Authorities Move to Protect Endangered Cranes

By Van Roeun

the cambodia daily

Provincial authorities in Ban­teay Meanchey province have be­gun cracking down on the hunting of endangered cranes after farmers killed 30 of the birds in a protected reserve.

The farmers killed the red-headed eastern sarus cranes for food, not realizing the birds were a protected species, said Banteay Mean­chey Governor Thach Khorn. Authorities have gone to the area to educate villagers about protecting the birds, he said.

“We have already gone down there and asked the villagers to sign contracts saying they will not hunt any wild birds, especially cranes,” the governor said.

The 1.3-meter tall cranes are said to be the world’s tallest flying bird. Wildlife experts estimate less than 1,500 of the cranes are in existence. The cranes also frequent Kompong Thom province.
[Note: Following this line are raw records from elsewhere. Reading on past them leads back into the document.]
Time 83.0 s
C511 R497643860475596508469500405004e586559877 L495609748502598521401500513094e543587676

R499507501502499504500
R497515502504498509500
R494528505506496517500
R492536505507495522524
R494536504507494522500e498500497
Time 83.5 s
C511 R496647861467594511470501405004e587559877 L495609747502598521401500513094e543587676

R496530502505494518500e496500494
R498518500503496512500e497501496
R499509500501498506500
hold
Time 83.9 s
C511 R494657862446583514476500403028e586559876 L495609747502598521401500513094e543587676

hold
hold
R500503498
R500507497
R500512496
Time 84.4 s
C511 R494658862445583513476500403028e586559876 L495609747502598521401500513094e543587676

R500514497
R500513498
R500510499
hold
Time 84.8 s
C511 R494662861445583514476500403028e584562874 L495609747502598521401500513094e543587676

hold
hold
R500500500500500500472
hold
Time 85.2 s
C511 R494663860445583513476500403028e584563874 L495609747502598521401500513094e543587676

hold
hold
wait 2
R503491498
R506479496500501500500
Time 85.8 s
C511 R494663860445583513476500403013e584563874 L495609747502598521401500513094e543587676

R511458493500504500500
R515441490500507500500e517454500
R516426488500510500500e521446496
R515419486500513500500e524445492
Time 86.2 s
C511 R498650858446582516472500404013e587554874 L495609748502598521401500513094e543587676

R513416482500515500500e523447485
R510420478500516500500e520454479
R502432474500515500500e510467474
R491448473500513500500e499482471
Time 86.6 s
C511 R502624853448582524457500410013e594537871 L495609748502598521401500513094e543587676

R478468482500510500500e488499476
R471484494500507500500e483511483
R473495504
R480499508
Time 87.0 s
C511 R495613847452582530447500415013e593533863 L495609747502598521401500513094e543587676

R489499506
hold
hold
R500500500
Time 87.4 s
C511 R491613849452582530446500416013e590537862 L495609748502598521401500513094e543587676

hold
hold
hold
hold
Men Phymen, director of the Wildlife Protection Office at the Forestry Department, said the bird population has risen due to public education and an effective crackdown on hunting.

He said the birds have become so numerous in some places that families have complained about the cranes eating their rice seed.

In November 1999, the Council of Ministers agreed to seek a royal decree to protect the cranes in the 100,000-hectare conservation area in the Trapaing Thmar reservoir in Phnom Srok district. The decree came a year after the International Crane Foun­da­tion and wildlife officials discovered about 100 cranes there. About 180 of the cranes can be seen in the preserve every year be­­tween June and July, Men Phymen said.